MEHDI HASAN: I’m glad that some of the presidential candidates, Amy, have come out strongly. Elizabeth Warren came out very quick, Bernie Sanders referring to it as “annexation.” Obviously, I would like them to go further, but I know the limits of U.S. political discourse when it comes to Israel-Palestine. It’s good at least that in this election cycle you have two candidates, Warren and Sanders, talking very explicitly about Netanyahu’s racism, about annexation, about this “peace plan,” quote-unquote “peace plan,” being a sham. In fact, I think anyone who describes this as a, quote-unquote, “peace plan” — and, there you go, I just fell into the trap, because we keep hearing this phrase all the time — it’s malpractice. This is not a peace plan. When you hear any political candidate for office, any journalist referring to it as a “peace plan,” you really need to stop and think twice about that, because this is a plan for apartheid, this is a plan for settler colonialism, as Professor Khalidi mentioned earlier, before the break. And I think we need to be clear about our terms.

And, of course, you know, The New York Times put out a tweet yesterday when the plan came out, a breaking news tweet, where they talked about the Palestinians being asked to make more concessions. Just that language that we have here in the U.S. about Israel-Palestine, the idea that an occupied people, who have had their land stolen from them, are expected to concede that land to the people who have occupied them and stolen their land, it’s madness. It’s not language we would use in any other walk of life or in any other conflict. We don’t use it in the context of Crimea, Ukraine and Russia.

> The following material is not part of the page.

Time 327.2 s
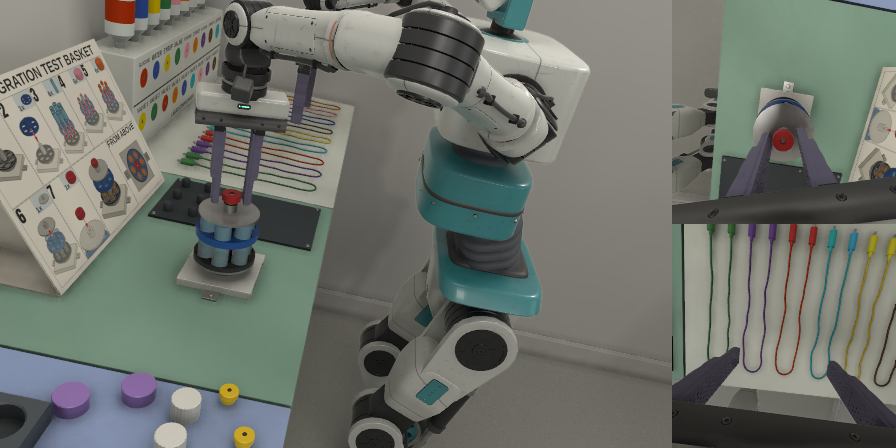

But we do use it, and we have used it for years, in the Middle East in relation to the Occupied Territories.

What’s so interesting about the current moment, of course, is that Donald Trump — there’s always a silver lining to Donald Trump’s awfulness. And that is that he takes any issue, and he’s so extreme on it — he’s so extreme even by American presidential standards — that he forces people off whatever fence they were sitting on. And I think what he’s done in the last 24 hours, with the help of his son-in-law, with the help of Netanyahu and MBS of Saudi Arabia, who has also endorsed this plan, is the he’s forced people to basically take off the blinkers and recognize this for what it is. The conflict now is no longer Israel versus Palestine, as it’s often set up — as Professor Khalidi pointed out, it’s not; it’s a one-sided war — but it’s apartheid. And Americans now have to decide: Do they support apartheid, or do they not support apartheid? There’s no more nonsense about two-state solutions and all of that rubbish. That’s gone. That’s finished, finally over. No one pretends it’s still there on the table. It’s: Do you support apartheid, or do you not support apartheid? That is what we should be asking Democratic presidential candidates, and that is what journalists should be discussing in the media, in their op-eds, in their cable news discussion panels.

AMY GOODMAN: And, Mehdi, talk about American opinion polls. They’re very interesting on the issue of Israel-Palestine.

MEHDI HASAN: Yes. So, we are often told by supporters of the Israeli occupation in Washington, D.C., especially Republicans, that the reason the United States backs Israel so blindly, gives it billions of dollars, turns a blind eye when it massacres children in Gaza, is because American public opinion is behind Israel, because Americans want to support the, quote, “only democracy in the Middle East,” as it’s often sold, which is not actually true. Going back many, many years, if you look at the polling on this subject, most Americans, the majority or plurality of Americans, say they don’t want the United States to take the side of Israel or the Palestinians. They want the United States to be what it claims to be, but of course is not, and that is an honest broker, an impartial outside force, which it’s never been, of course.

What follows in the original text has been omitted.